Japan's Flagship Carrier Just Bet Its Tarmac on Chinese Hardware
The story most coverage soft-pedals: when Japan Airlines decided to put humanoid robots on its national flag-carrier's home airport, every robot on the tarmac is Chinese. The two models in the trial — Unitree's G1 from Hangzhou and UBTECH's Walker E — were both designed and manufactured in China. There is no Japanese humanoid platform in this rollout. That is a sharp reversal of the country's traditional industrial reflex to build domestically and license outward, and it reads as a tacit admission that Japan does not yet have a price-competitive humanoid stack of its own ready for commercial deployment.

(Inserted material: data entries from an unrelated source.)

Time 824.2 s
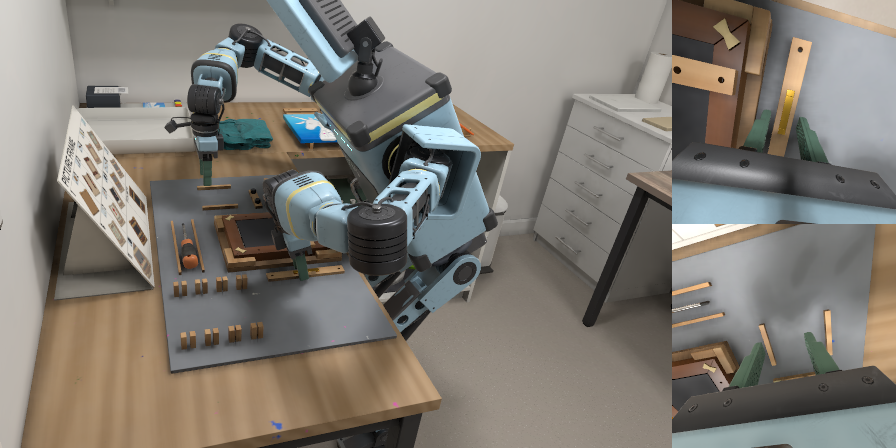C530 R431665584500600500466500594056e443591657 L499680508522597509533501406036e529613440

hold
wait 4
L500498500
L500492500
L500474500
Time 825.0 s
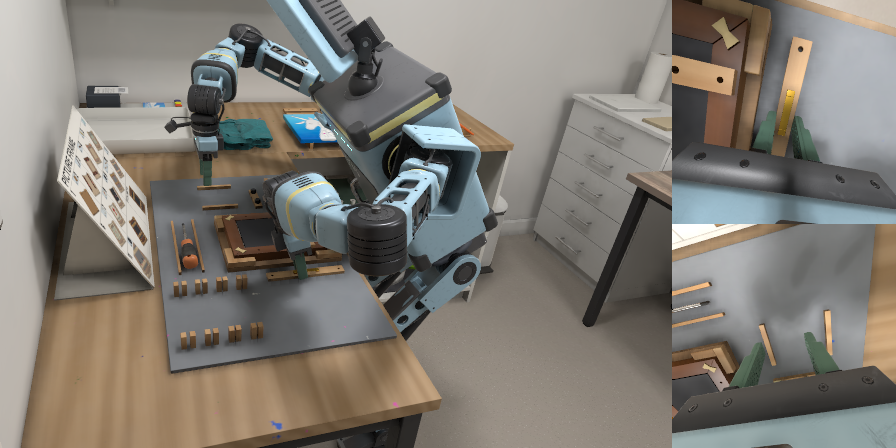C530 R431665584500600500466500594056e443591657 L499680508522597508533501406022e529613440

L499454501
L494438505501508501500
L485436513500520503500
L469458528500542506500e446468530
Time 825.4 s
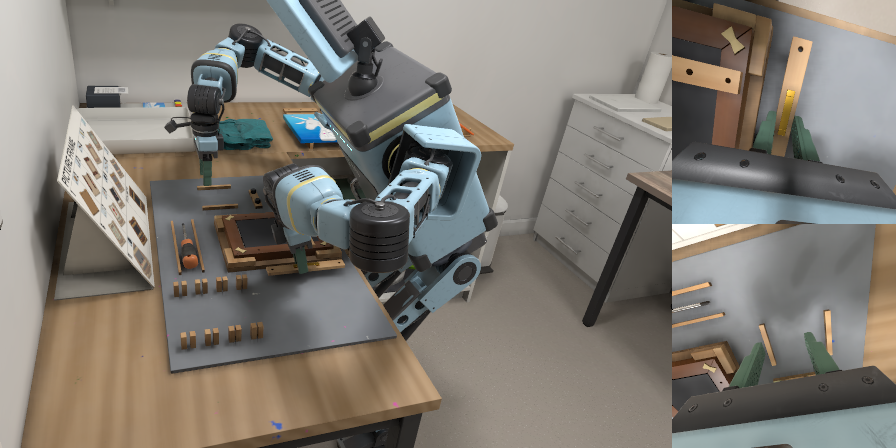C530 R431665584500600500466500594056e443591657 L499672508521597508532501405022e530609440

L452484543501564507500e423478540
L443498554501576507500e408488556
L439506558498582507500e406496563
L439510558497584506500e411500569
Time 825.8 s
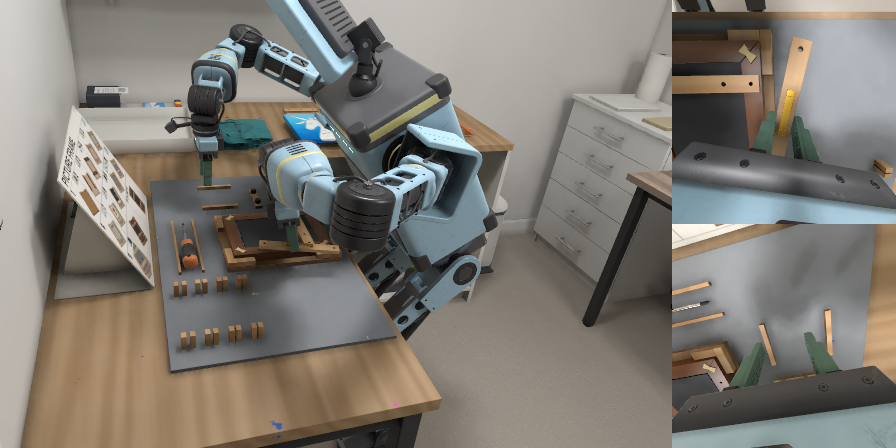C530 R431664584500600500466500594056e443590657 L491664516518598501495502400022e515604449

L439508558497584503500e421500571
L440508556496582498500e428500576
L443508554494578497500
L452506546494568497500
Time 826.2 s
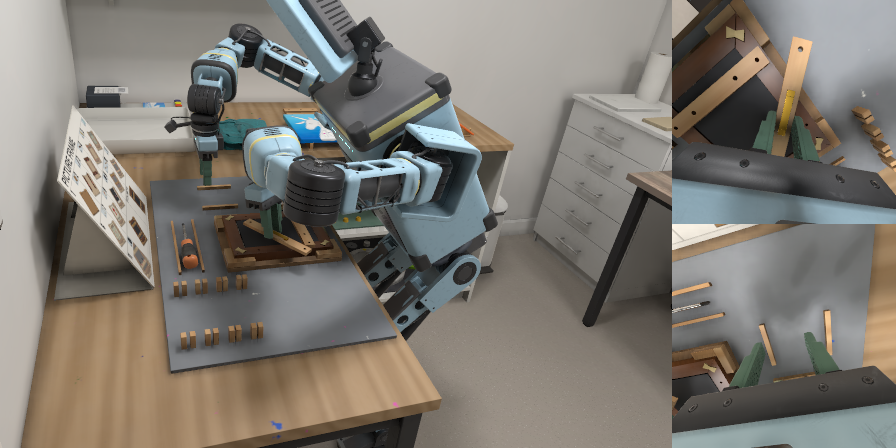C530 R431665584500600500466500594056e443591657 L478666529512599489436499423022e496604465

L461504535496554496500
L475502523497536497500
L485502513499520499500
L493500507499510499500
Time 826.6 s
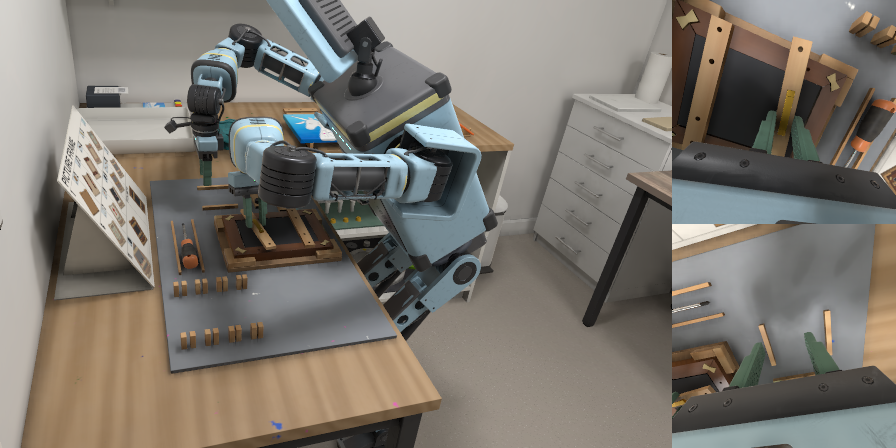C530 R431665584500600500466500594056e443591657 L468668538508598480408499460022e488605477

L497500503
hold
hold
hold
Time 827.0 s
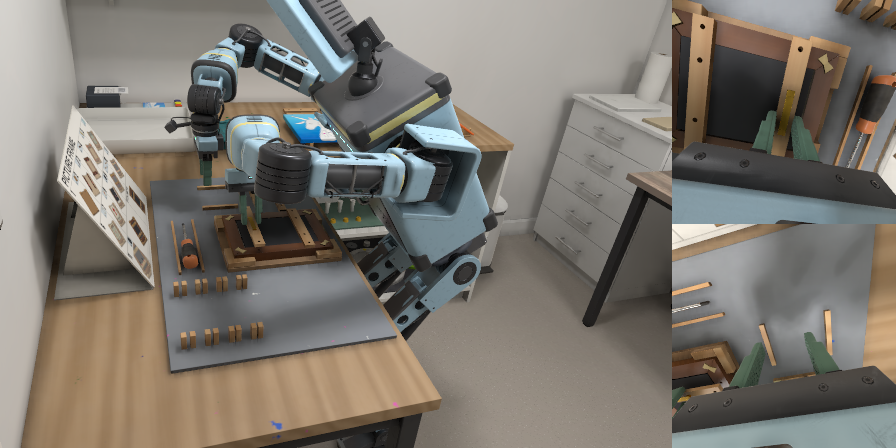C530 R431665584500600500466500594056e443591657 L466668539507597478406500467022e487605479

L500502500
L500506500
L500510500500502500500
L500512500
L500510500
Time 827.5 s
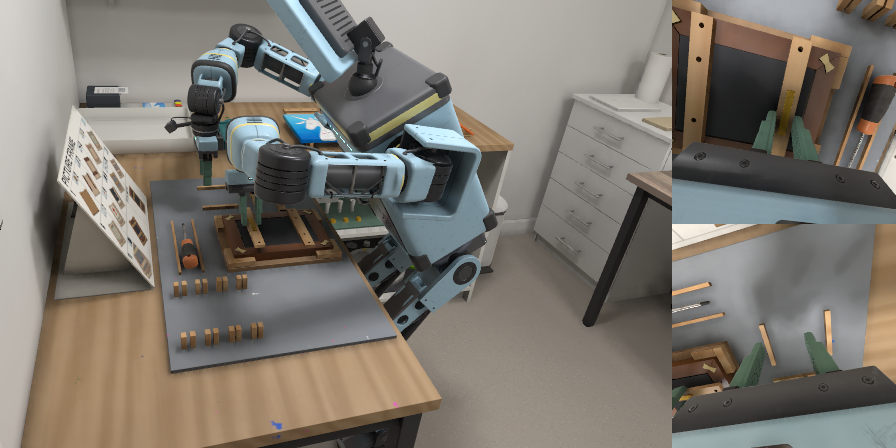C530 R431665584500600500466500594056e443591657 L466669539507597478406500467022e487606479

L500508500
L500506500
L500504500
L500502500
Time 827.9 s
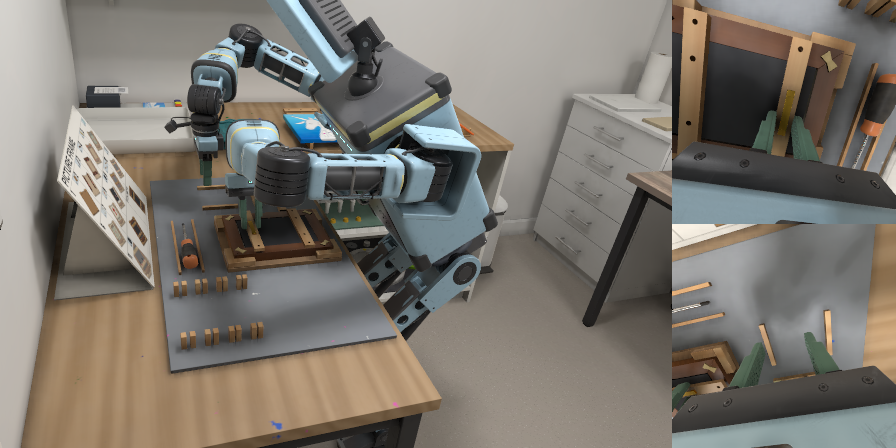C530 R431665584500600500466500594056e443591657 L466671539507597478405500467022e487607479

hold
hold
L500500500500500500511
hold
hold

The procurement choice is also pragmatic in a way worth naming. The Unitree G1 lists at roughly $13,500 — by industrial automation standards, that is closer to the cost of a high-end barcode scanner than to a multimillion-dollar baggage system retrofit. Pairing a cheap, abundant smaller bot (G1) with a heavier industrial platform (Walker E) lets JAL test two ends of the cost-capability curve in the same pilot. But it also creates a dependency that the trial does not address: if humanoids prove useful at airport scale, JAL will be sourcing critical airside hardware, software updates, and spare parts from Chinese vendors at a moment when several allied governments are tightening rules around exactly that. The trial's narrow framing — 'two robots moving cargo on a tarmac' — obscures the supply-chain commitment a successful pilot would set in motion.